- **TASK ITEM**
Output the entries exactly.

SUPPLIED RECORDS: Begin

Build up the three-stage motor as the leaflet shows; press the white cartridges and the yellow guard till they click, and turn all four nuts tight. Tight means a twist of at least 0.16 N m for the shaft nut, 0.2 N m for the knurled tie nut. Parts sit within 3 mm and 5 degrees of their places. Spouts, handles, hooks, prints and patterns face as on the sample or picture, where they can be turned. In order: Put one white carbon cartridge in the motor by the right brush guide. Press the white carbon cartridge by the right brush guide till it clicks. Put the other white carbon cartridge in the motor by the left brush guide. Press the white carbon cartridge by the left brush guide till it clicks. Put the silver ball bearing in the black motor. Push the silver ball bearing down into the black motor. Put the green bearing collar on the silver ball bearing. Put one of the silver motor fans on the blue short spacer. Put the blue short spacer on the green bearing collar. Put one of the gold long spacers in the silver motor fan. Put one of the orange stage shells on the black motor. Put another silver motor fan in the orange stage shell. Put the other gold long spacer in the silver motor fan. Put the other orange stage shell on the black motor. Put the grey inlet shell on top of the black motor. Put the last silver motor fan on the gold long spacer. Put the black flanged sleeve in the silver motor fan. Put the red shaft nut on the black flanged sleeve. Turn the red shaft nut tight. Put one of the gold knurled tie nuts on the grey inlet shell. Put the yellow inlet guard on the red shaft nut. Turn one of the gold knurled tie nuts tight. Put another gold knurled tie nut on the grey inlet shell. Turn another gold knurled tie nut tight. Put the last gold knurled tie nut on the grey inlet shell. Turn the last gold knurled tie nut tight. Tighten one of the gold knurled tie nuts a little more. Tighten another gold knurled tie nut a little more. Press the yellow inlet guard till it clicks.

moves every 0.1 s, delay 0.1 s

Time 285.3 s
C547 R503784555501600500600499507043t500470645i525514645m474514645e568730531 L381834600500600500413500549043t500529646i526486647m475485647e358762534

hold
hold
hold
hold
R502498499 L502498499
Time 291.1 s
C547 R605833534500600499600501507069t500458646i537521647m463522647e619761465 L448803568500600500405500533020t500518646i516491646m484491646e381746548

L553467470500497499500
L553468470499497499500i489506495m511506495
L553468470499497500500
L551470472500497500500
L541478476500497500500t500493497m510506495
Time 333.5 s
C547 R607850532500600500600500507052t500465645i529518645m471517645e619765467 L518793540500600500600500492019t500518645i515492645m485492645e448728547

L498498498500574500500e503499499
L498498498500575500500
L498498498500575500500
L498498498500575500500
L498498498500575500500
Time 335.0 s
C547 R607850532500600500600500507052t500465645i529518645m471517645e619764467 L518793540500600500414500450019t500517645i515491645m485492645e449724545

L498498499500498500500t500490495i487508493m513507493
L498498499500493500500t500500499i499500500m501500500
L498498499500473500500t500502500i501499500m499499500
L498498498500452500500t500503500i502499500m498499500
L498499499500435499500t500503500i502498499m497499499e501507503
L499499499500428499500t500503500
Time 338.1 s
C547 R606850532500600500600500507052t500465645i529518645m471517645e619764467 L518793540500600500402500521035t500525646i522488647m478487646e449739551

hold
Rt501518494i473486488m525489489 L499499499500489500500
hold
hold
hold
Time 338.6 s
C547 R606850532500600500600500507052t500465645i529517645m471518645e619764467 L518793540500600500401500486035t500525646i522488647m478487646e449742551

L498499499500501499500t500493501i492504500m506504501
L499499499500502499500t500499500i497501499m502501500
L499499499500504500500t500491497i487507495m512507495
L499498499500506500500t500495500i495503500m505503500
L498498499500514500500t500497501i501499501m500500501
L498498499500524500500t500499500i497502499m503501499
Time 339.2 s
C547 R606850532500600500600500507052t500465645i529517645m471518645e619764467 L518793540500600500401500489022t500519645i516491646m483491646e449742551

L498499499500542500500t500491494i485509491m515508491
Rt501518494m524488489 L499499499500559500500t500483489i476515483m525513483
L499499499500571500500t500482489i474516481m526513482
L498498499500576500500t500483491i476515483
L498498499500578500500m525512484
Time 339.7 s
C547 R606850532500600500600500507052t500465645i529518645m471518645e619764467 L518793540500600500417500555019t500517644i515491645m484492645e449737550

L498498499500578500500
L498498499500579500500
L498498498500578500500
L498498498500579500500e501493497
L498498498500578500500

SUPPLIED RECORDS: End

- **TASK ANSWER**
Build up the three-stage motor as the leaflet shows; press the white cartridges and the yellow guard till they click, and turn all four nuts tight. Tight means a twist of at least 0.16 N m for the shaft nut, 0.2 N m for the knurled tie nut. Parts sit within 3 mm and 5 degrees of their places. Spouts, handles, hooks, prints and patterns face as on the sample or picture, where they can be turned. In order: Put one white carbon cartridge in the motor by the right brush guide. Press the white carbon cartridge by the right brush guide till it clicks. Put the other white carbon cartridge in the motor by the left brush guide. Press the white carbon cartridge by the left brush guide till it clicks. Put the silver ball bearing in the black motor. Push the silver ball bearing down into the black motor. Put the green bearing collar on the silver ball bearing. Put one of the silver motor fans on the blue short spacer. Put the blue short spacer on the green bearing collar. Put one of the gold long spacers in the silver motor fan. Put one of the orange stage shells on the black motor. Put another silver motor fan in the orange stage shell. Put the other gold long spacer in the silver motor fan. Put the other orange stage shell on the black motor. Put the grey inlet shell on top of the black motor. Put the last silver motor fan on the gold long spacer. Put the black flanged sleeve in the silver motor fan. Put the red shaft nut on the black flanged sleeve. Turn the red shaft nut tight. Put one of the gold knurled tie nuts on the grey inlet shell. Put the yellow inlet guard on the red shaft nut. Turn one of the gold knurled tie nuts tight. Put another gold knurled tie nut on the grey inlet shell. Turn another gold knurled tie nut tight. Put the last gold knurled tie nut on the grey inlet shell. Turn the last gold knurled tie nut tight. Tighten one of the gold knurled tie nuts a little more. Tighten another gold knurled tie nut a little more. Press the yellow inlet guard till it clicks.

moves every 0.1 s, delay 0.1 s

Time 285.3 s
C547 R503784555501600500600499507043t500470645i525514645m474514645e568730531 L381834600500600500413500549043t500529646i526486647m475485647e358762534

hold
hold
hold
hold
R502498499 L502498499
Time 291.1 s
C547 R605833534500600499600501507069t500458646i537521647m463522647e619761465 L448803568500600500405500533020t500518646i516491646m484491646e381746548

L553467470500497499500
L553468470499497499500i489506495m511506495
L553468470499497500500
L551470472500497500500
L541478476500497500500t500493497m510506495
Time 333.5 s
C547 R607850532500600500600500507052t500465645i529518645m471517645e619765467 L518793540500600500600500492019t500518645i515492645m485492645e448728547

L498498498500574500500e503499499
L498498498500575500500
L498498498500575500500
L498498498500575500500
L498498498500575500500
Time 335.0 s
C547 R607850532500600500600500507052t500465645i529518645m471517645e619764467 L518793540500600500414500450019t500517645i515491645m485492645e449724545

L498498499500498500500t500490495i487508493m513507493
L498498499500493500500t500500499i499500500m501500500
L498498499500473500500t500502500i501499500m499499500
L498498498500452500500t500503500i502499500m498499500
L498499499500435499500t500503500i502498499m497499499e501507503
L499499499500428499500t500503500
Time 338.1 s
C547 R606850532500600500600500507052t500465645i529518645m471517645e619764467 L518793540500600500402500521035t500525646i522488647m478487646e449739551

hold
Rt501518494i473486488m525489489 L499499499500489500500
hold
hold
hold
Time 338.6 s
C547 R606850532500600500600500507052t500465645i529517645m471518645e619764467 L518793540500600500401500486035t500525646i522488647m478487646e449742551

L498499499500501499500t500493501i492504500m506504501
L499499499500502499500t500499500i497501499m502501500
L499499499500504500500t500491497i487507495m512507495
L499498499500506500500t500495500i495503500m505503500
L498498499500514500500t500497501i501499501m500500501
L498498499500524500500t500499500i497502499m503501499
Time 339.2 s
C547 R606850532500600500600500507052t500465645i529517645m471518645e619764467 L518793540500600500401500489022t500519645i516491646m483491646e449742551

L498499499500542500500t500491494i485509491m515508491
Rt501518494m524488489 L499499499500559500500t500483489i476515483m525513483
L499499499500571500500t500482489i474516481m526513482
L498498499500576500500t500483491i476515483
L498498499500578500500m525512484
Time 339.7 s
C547 R606850532500600500600500507052t500465645i529518645m471518645e619764467 L518793540500600500417500555019t500517644i515491645m484492645e449737550

L498498499500578500500
L498498499500579500500
L498498498500578500500
L498498498500579500500e501493497
L498498498500578500500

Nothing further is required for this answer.